No entanto, é fundamental destacar que, independentemente de significar uma
crise dos Três Poderes e uma atrofia do Legislativo (poder representante da
vontade soberana do povo), a Judicialização tem sido responsável, no Brasil,
pela tomada de decisões mais efetivas e importantes sobre temas políticos controversos que, caso
tivessem sido debatidos pelo atual Congresso ultraconservador, poderiam ter
tido outro fim (retrógrado e ultrapassado, aliás).Ou seja, a Judicialização no País tem sido motivo de conquistas mais do que de preocupações e, aparentemente, esse movimento proativo ainda está se iniciando uma vez que cada vez mais discute-se o ativismo judiciário.
Dessa
forma, ao menos se tem no Judiciário um espaço em que os aspectos da
Constituição são debatidos criticamente, como visto na ADPF sobre o
reconhecimento de que a Constituição federal não empresta ao substantivo ‘família’
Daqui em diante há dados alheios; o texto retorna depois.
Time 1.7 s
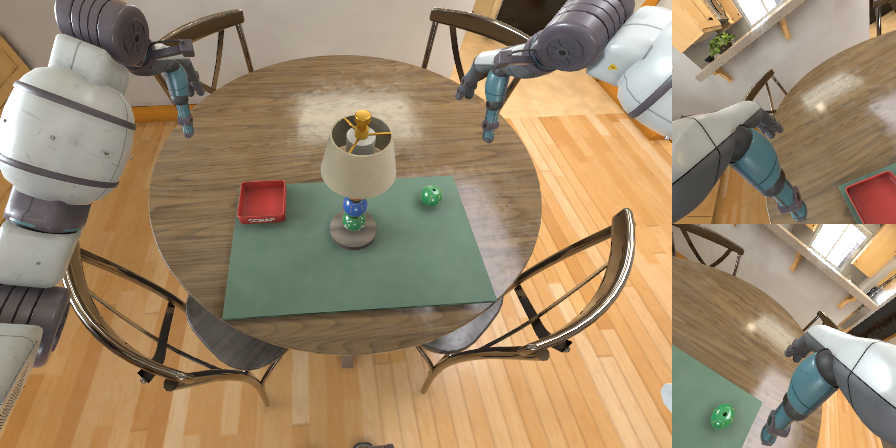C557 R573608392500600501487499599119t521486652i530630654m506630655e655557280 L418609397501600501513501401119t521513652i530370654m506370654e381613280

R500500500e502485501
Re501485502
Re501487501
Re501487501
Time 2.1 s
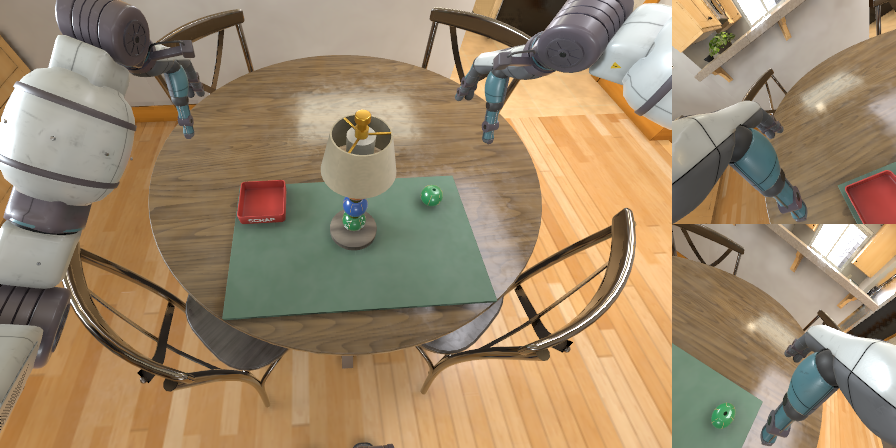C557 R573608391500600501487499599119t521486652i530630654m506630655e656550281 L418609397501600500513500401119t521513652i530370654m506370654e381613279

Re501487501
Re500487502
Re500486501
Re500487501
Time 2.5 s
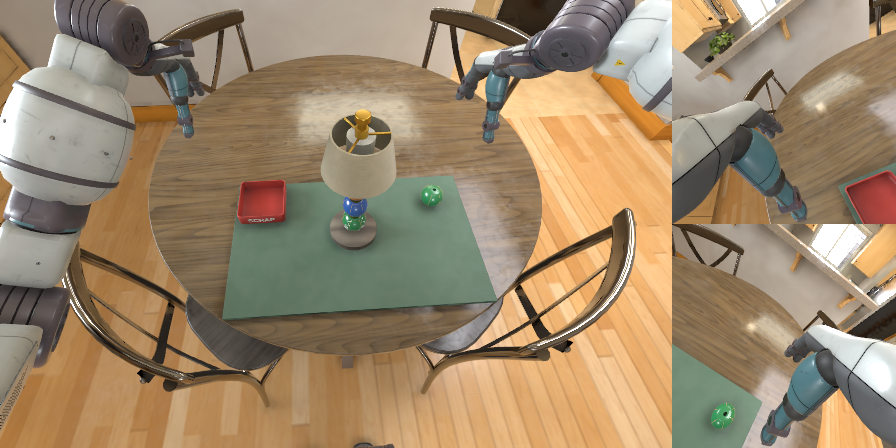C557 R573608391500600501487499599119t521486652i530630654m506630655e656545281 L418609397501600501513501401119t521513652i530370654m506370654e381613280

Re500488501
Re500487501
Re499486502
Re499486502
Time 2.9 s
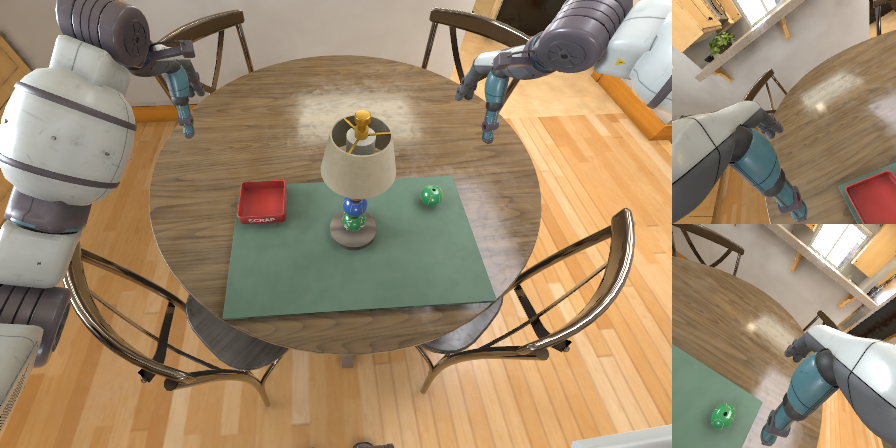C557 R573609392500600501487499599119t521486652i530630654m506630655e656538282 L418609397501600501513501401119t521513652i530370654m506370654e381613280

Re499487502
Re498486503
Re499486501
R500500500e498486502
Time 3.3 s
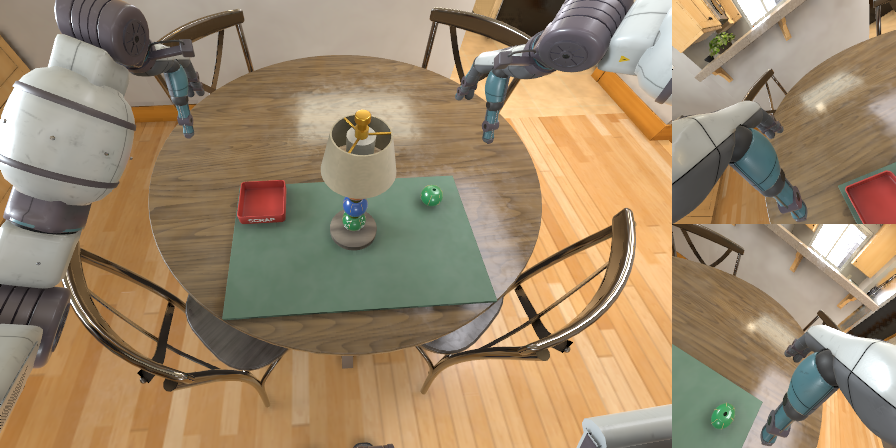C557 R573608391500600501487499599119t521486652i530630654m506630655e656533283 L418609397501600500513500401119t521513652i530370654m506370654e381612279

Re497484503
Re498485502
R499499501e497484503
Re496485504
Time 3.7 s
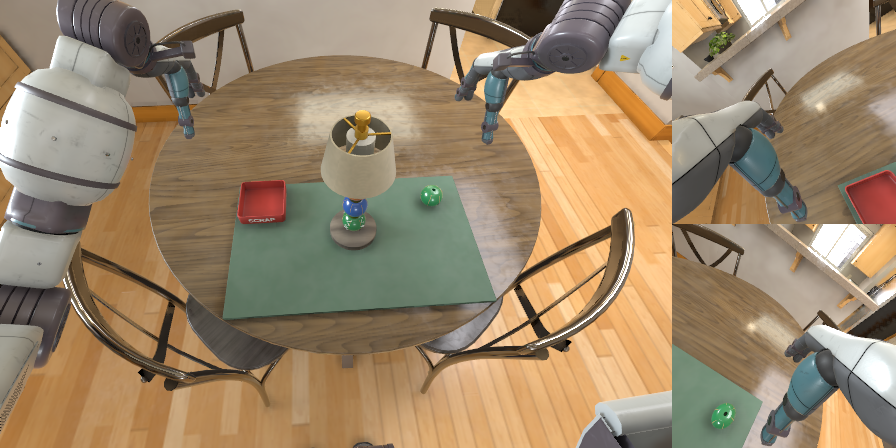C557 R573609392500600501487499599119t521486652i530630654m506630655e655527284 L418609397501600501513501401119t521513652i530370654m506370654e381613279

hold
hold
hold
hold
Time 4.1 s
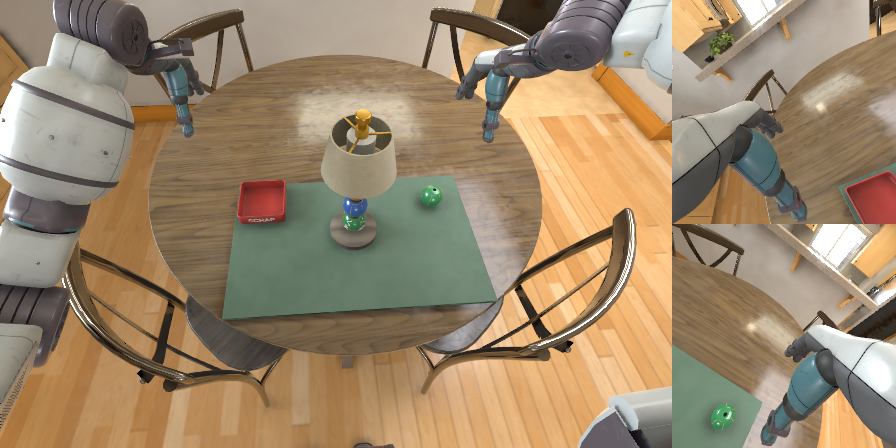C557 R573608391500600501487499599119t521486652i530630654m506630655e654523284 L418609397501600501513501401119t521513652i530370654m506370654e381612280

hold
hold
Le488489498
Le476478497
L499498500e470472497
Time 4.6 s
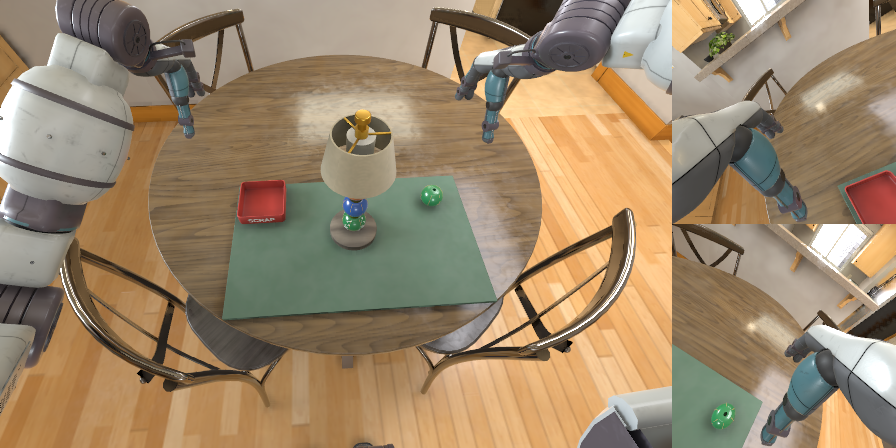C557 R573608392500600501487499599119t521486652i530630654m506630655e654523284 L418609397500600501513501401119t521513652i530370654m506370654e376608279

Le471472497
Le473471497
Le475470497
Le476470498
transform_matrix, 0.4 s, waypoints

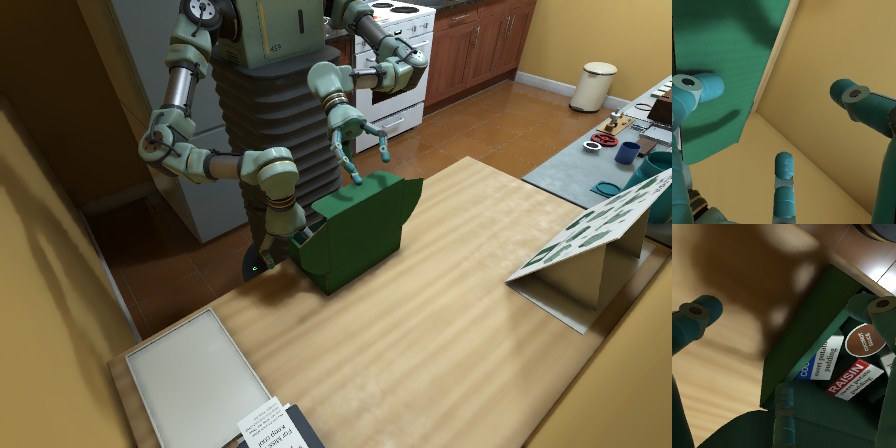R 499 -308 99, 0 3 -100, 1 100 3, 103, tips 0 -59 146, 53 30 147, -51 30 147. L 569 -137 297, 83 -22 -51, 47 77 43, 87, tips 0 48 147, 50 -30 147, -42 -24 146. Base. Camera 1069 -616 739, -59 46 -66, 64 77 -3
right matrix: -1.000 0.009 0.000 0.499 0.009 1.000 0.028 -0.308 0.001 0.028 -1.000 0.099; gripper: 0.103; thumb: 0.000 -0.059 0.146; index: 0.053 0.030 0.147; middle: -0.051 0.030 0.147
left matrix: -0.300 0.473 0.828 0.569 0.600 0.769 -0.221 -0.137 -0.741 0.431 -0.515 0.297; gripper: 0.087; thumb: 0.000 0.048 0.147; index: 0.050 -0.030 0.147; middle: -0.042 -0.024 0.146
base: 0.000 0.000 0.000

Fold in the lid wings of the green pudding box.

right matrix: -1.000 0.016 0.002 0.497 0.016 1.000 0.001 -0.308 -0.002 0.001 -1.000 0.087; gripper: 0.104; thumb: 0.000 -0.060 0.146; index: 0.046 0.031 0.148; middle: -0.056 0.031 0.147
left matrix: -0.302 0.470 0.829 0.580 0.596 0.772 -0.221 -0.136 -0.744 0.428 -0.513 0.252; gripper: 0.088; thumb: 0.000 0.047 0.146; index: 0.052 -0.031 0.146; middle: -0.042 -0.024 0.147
nenhum significado ortodoxo ou da própria técnica jurídica; sobre considerar, de
forma plural, o núcleo familiar como categoria sócio-política-cultural; e sobre
utilizar a ‘interpretação conforme à Constituição’ em direitos e garantias que não
estejam expressamente escritos na Constituição, mas que não são excluídos dela
devido ao regime e aos princípios adotados. Desse modo, que previsões temorosas sejam feitas e que se pretenda modificar a atuação do Congresso, mas, acima de tudo, que se permita que o poder magistrado
continue sendo a sintonia necessária - e urgente - com o sentimento social.